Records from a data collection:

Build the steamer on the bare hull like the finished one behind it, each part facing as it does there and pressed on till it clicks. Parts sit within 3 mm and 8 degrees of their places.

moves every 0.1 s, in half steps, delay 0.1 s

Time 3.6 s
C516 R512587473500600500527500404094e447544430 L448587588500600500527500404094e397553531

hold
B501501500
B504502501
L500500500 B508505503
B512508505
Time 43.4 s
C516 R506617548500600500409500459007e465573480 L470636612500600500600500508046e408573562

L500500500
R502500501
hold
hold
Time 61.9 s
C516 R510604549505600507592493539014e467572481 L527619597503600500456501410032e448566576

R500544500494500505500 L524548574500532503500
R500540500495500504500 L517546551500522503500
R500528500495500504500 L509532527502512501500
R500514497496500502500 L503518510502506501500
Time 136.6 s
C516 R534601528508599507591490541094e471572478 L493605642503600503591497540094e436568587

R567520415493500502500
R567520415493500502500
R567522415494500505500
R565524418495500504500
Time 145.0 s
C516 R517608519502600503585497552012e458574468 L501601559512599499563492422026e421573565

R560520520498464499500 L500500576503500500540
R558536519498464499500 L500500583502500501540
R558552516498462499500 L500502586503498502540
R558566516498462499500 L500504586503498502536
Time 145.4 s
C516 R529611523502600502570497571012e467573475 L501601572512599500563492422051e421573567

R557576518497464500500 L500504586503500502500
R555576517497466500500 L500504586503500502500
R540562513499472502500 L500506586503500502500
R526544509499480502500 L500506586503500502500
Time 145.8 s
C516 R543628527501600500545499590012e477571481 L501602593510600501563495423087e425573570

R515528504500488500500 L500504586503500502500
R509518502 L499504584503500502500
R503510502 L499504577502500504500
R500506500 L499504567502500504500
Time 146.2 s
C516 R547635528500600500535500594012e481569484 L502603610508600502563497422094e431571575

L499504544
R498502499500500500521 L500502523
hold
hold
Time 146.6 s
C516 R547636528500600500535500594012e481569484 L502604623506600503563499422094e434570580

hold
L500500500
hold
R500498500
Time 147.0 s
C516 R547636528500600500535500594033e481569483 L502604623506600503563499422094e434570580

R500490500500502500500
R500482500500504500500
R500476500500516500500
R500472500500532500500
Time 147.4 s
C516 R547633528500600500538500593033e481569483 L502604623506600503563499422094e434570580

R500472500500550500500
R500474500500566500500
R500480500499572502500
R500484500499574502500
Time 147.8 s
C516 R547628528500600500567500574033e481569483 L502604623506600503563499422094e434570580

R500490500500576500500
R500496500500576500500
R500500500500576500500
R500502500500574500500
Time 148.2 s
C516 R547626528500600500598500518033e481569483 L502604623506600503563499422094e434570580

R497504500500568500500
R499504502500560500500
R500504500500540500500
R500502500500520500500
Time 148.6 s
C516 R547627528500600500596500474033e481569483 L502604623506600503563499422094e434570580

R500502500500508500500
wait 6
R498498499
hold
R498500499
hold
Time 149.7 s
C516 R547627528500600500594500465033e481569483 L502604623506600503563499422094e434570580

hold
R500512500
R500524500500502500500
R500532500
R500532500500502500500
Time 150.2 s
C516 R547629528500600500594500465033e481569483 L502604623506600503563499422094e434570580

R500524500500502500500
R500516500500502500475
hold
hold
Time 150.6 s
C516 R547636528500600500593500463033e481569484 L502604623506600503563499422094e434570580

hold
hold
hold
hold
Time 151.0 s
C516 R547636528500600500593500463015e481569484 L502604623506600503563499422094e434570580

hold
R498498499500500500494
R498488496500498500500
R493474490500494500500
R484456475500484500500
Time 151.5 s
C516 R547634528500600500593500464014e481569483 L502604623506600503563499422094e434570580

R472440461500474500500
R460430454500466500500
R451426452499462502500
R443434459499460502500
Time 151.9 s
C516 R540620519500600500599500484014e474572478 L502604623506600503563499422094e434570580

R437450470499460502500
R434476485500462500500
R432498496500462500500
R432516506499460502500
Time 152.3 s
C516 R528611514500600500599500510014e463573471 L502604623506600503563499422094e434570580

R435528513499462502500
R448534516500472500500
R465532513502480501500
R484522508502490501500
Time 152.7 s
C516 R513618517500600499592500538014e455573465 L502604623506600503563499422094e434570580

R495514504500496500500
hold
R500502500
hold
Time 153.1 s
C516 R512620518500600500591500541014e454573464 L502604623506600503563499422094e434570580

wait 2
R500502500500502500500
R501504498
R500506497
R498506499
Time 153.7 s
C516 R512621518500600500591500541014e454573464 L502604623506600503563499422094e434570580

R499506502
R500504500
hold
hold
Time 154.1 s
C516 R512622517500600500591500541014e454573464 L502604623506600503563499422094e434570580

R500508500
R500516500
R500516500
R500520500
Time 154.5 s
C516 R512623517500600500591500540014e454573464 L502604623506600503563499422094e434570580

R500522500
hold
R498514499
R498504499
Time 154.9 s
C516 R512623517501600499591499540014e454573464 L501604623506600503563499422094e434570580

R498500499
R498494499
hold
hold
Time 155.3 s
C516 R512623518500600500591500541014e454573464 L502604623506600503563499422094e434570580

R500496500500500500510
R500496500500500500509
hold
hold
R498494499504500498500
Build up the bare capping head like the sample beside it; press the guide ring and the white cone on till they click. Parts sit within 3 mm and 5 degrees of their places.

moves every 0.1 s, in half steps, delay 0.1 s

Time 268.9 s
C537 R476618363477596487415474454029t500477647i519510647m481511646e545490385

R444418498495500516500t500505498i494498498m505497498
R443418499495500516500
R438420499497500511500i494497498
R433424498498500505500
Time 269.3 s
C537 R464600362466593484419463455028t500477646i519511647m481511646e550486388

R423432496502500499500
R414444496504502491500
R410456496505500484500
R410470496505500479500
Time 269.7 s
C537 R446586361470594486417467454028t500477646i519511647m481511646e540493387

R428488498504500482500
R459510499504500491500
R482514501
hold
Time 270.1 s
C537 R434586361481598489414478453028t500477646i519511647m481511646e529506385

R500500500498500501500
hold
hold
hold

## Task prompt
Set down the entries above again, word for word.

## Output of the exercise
Build the steamer on the bare hull like the finished one behind it, each part facing as it does there and pressed on till it clicks. Parts sit within 3 mm and 8 degrees of their places.

moves every 0.1 s, in half steps, delay 0.1 s

Time 3.6 s
C516 R512587473500600500527500404094e447544430 L448587588500600500527500404094e397553531

hold
B501501500
B504502501
L500500500 B508505503
B512508505
Time 43.4 s
C516 R506617548500600500409500459007e465573480 L470636612500600500600500508046e408573562

L500500500
R502500501
hold
hold
Time 61.9 s
C516 R510604549505600507592493539014e467572481 L527619597503600500456501410032e448566576

R500544500494500505500 L524548574500532503500
R500540500495500504500 L517546551500522503500
R500528500495500504500 L509532527502512501500
R500514497496500502500 L503518510502506501500
Time 136.6 s
C516 R534601528508599507591490541094e471572478 L493605642503600503591497540094e436568587

R567520415493500502500
R567520415493500502500
R567522415494500505500
R565524418495500504500
Time 145.0 s
C516 R517608519502600503585497552012e458574468 L501601559512599499563492422026e421573565

R560520520498464499500 L500500576503500500540
R558536519498464499500 L500500583502500501540
R558552516498462499500 L500502586503498502540
R558566516498462499500 L500504586503498502536
Time 145.4 s
C516 R529611523502600502570497571012e467573475 L501601572512599500563492422051e421573567

R557576518497464500500 L500504586503500502500
R555576517497466500500 L500504586503500502500
R540562513499472502500 L500506586503500502500
R526544509499480502500 L500506586503500502500
Time 145.8 s
C516 R543628527501600500545499590012e477571481 L501602593510600501563495423087e425573570

R515528504500488500500 L500504586503500502500
R509518502 L499504584503500502500
R503510502 L499504577502500504500
R500506500 L499504567502500504500
Time 146.2 s
C516 R547635528500600500535500594012e481569484 L502603610508600502563497422094e431571575

L499504544
R498502499500500500521 L500502523
hold
hold
Time 146.6 s
C516 R547636528500600500535500594012e481569484 L502604623506600503563499422094e434570580

hold
L500500500
hold
R500498500
Time 147.0 s
C516 R547636528500600500535500594033e481569483 L502604623506600503563499422094e434570580

R500490500500502500500
R500482500500504500500
R500476500500516500500
R500472500500532500500
Time 147.4 s
C516 R547633528500600500538500593033e481569483 L502604623506600503563499422094e434570580

R500472500500550500500
R500474500500566500500
R500480500499572502500
R500484500499574502500
Time 147.8 s
C516 R547628528500600500567500574033e481569483 L502604623506600503563499422094e434570580

R500490500500576500500
R500496500500576500500
R500500500500576500500
R500502500500574500500
Time 148.2 s
C516 R547626528500600500598500518033e481569483 L502604623506600503563499422094e434570580

R497504500500568500500
R499504502500560500500
R500504500500540500500
R500502500500520500500
Time 148.6 s
C516 R547627528500600500596500474033e481569483 L502604623506600503563499422094e434570580

R500502500500508500500
wait 6
R498498499
hold
R498500499
hold
Time 149.7 s
C516 R547627528500600500594500465033e481569483 L502604623506600503563499422094e434570580

hold
R500512500
R500524500500502500500
R500532500
R500532500500502500500
Time 150.2 s
C516 R547629528500600500594500465033e481569483 L502604623506600503563499422094e434570580

R500524500500502500500
R500516500500502500475
hold
hold
Time 150.6 s
C516 R547636528500600500593500463033e481569484 L502604623506600503563499422094e434570580

hold
hold
hold
hold
Time 151.0 s
C516 R547636528500600500593500463015e481569484 L502604623506600503563499422094e434570580

hold
R498498499500500500494
R498488496500498500500
R493474490500494500500
R484456475500484500500
Time 151.5 s
C516 R547634528500600500593500464014e481569483 L502604623506600503563499422094e434570580

R472440461500474500500
R460430454500466500500
R451426452499462502500
R443434459499460502500
Time 151.9 s
C516 R540620519500600500599500484014e474572478 L502604623506600503563499422094e434570580

R437450470499460502500
R434476485500462500500
R432498496500462500500
R432516506499460502500
Time 152.3 s
C516 R528611514500600500599500510014e463573471 L502604623506600503563499422094e434570580

R435528513499462502500
R448534516500472500500
R465532513502480501500
R484522508502490501500
Time 152.7 s
C516 R513618517500600499592500538014e455573465 L502604623506600503563499422094e434570580

R495514504500496500500
hold
R500502500
hold
Time 153.1 s
C516 R512620518500600500591500541014e454573464 L502604623506600503563499422094e434570580

wait 2
R500502500500502500500
R501504498
R500506497
R498506499
Time 153.7 s
C516 R512621518500600500591500541014e454573464 L502604623506600503563499422094e434570580

R499506502
R500504500
hold
hold
Time 154.1 s
C516 R512622517500600500591500541014e454573464 L502604623506600503563499422094e434570580

R500508500
R500516500
R500516500
R500520500
Time 154.5 s
C516 R512623517500600500591500540014e454573464 L502604623506600503563499422094e434570580

R500522500
hold
R498514499
R498504499
Time 154.9 s
C516 R512623517501600499591499540014e454573464 L501604623506600503563499422094e434570580

R498500499
R498494499
hold
hold
Time 155.3 s
C516 R512623518500600500591500541014e454573464 L502604623506600503563499422094e434570580

R500496500500500500510
R500496500500500500509
hold
hold
R498494499504500498500
Build up the bare capping head like the sample beside it; press the guide ring and the white cone on till they click. Parts sit within 3 mm and 5 degrees of their places.

moves every 0.1 s, in half steps, delay 0.1 s

Time 268.9 s
C537 R476618363477596487415474454029t500477647i519510647m481511646e545490385

R444418498495500516500t500505498i494498498m505497498
R443418499495500516500
R438420499497500511500i494497498
R433424498498500505500
Time 269.3 s
C537 R464600362466593484419463455028t500477646i519511647m481511646e550486388

R423432496502500499500
R414444496504502491500
R410456496505500484500
R410470496505500479500
Time 269.7 s
C537 R446586361470594486417467454028t500477646i519511647m481511646e540493387

R428488498504500482500
R459510499504500491500
R482514501
hold
Time 270.1 s
C537 R434586361481598489414478453028t500477646i519511647m481511646e529506385

R500500500498500501500
hold
hold
hold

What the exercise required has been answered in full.